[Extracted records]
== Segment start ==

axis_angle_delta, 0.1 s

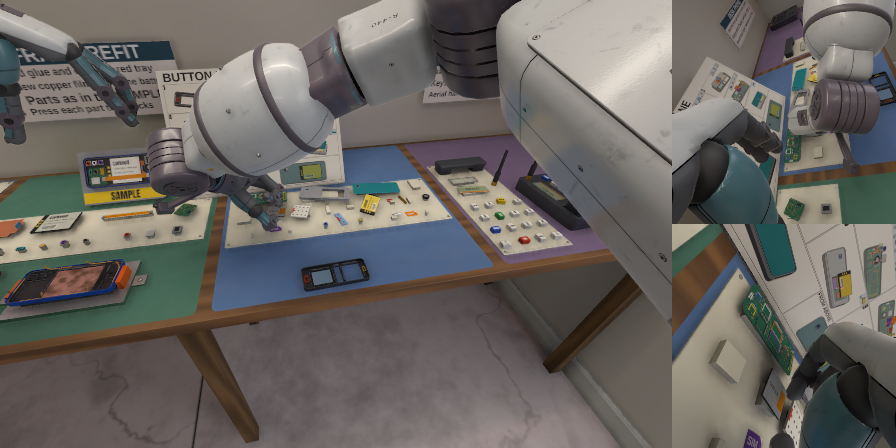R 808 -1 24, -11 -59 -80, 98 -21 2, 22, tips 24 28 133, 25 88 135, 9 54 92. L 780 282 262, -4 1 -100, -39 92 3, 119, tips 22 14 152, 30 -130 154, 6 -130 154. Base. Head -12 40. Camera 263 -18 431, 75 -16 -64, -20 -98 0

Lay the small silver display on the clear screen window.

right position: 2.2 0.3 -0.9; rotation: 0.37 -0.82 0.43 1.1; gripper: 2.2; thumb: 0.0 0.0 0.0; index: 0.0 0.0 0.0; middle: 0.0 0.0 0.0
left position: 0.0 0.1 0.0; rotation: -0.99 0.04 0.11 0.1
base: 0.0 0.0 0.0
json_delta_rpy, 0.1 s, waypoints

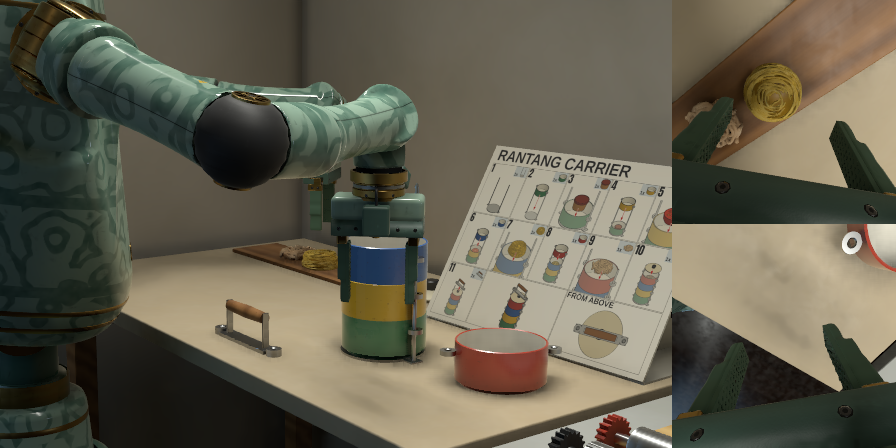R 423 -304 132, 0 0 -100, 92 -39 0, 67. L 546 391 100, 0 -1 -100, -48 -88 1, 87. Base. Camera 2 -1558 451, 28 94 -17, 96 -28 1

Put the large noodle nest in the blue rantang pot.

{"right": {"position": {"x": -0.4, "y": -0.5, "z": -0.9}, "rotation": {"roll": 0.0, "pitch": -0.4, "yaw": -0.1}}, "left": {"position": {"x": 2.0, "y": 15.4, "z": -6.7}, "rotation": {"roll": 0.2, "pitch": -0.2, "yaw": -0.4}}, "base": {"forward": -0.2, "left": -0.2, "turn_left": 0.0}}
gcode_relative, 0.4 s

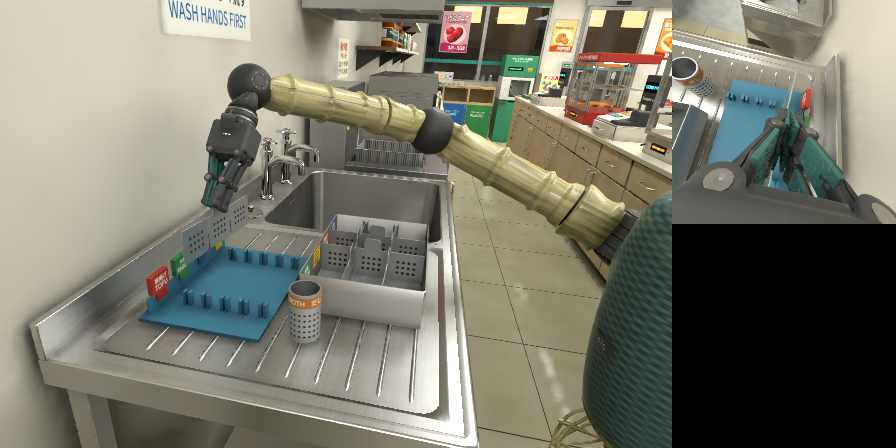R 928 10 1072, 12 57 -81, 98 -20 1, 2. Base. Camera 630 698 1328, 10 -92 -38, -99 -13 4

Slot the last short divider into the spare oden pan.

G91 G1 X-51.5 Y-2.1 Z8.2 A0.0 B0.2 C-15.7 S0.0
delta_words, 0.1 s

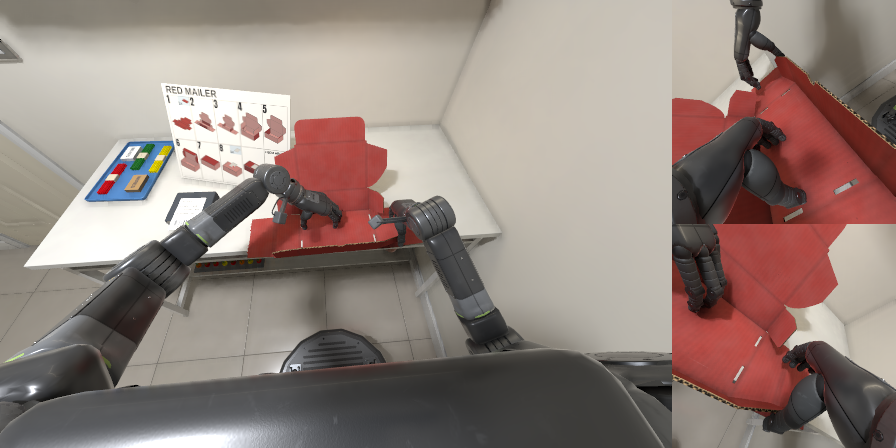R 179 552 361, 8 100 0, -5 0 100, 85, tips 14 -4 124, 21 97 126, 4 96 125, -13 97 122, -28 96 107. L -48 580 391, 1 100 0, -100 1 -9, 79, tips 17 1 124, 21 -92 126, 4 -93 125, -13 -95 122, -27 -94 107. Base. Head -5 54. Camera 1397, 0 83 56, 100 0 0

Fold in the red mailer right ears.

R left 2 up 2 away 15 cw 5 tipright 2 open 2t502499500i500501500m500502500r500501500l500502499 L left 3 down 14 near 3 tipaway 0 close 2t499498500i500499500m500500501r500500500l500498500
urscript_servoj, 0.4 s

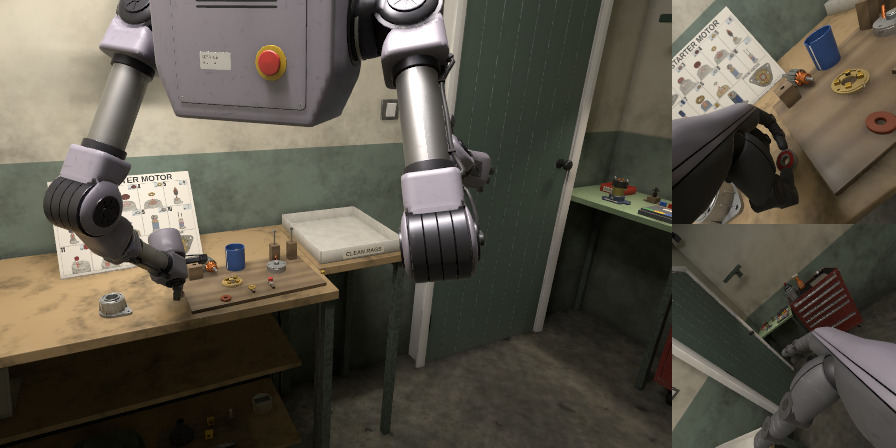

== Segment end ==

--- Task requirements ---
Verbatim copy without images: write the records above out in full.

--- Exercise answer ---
axis_angle_delta, 0.1 s

R 808 -1 24, -11 -59 -80, 98 -21 2, 22, tips 24 28 133, 25 88 135, 9 54 92. L 780 282 262, -4 1 -100, -39 92 3, 119, tips 22 14 152, 30 -130 154, 6 -130 154. Base. Head -12 40. Camera 263 -18 431, 75 -16 -64, -20 -98 0

Lay the small silver display on the clear screen window.

right position: 2.2 0.3 -0.9; rotation: 0.37 -0.82 0.43 1.1; gripper: 2.2; thumb: 0.0 0.0 0.0; index: 0.0 0.0 0.0; middle: 0.0 0.0 0.0
left position: 0.0 0.1 0.0; rotation: -0.99 0.04 0.11 0.1
base: 0.0 0.0 0.0
json_delta_rpy, 0.1 s, waypoints

R 423 -304 132, 0 0 -100, 92 -39 0, 67. L 546 391 100, 0 -1 -100, -48 -88 1, 87. Base. Camera 2 -1558 451, 28 94 -17, 96 -28 1

Put the large noodle nest in the blue rantang pot.

{"right": {"position": {"x": -0.4, "y": -0.5, "z": -0.9}, "rotation": {"roll": 0.0, "pitch": -0.4, "yaw": -0.1}}, "left": {"position": {"x": 2.0, "y": 15.4, "z": -6.7}, "rotation": {"roll": 0.2, "pitch": -0.2, "yaw": -0.4}}, "base": {"forward": -0.2, "left": -0.2, "turn_left": 0.0}}
gcode_relative, 0.4 s

R 928 10 1072, 12 57 -81, 98 -20 1, 2. Base. Camera 630 698 1328, 10 -92 -38, -99 -13 4

Slot the last short divider into the spare oden pan.

G91 G1 X-51.5 Y-2.1 Z8.2 A0.0 B0.2 C-15.7 S0.0
delta_words, 0.1 s

R 179 552 361, 8 100 0, -5 0 100, 85, tips 14 -4 124, 21 97 126, 4 96 125, -13 97 122, -28 96 107. L -48 580 391, 1 100 0, -100 1 -9, 79, tips 17 1 124, 21 -92 126, 4 -93 125, -13 -95 122, -27 -94 107. Base. Head -5 54. Camera 1397, 0 83 56, 100 0 0

Fold in the red mailer right ears.

R left 2 up 2 away 15 cw 5 tipright 2 open 2t502499500i500501500m500502500r500501500l500502499 L left 3 down 14 near 3 tipaway 0 close 2t499498500i500499500m500500501r500500500l500498500
urscript_servoj, 0.4 s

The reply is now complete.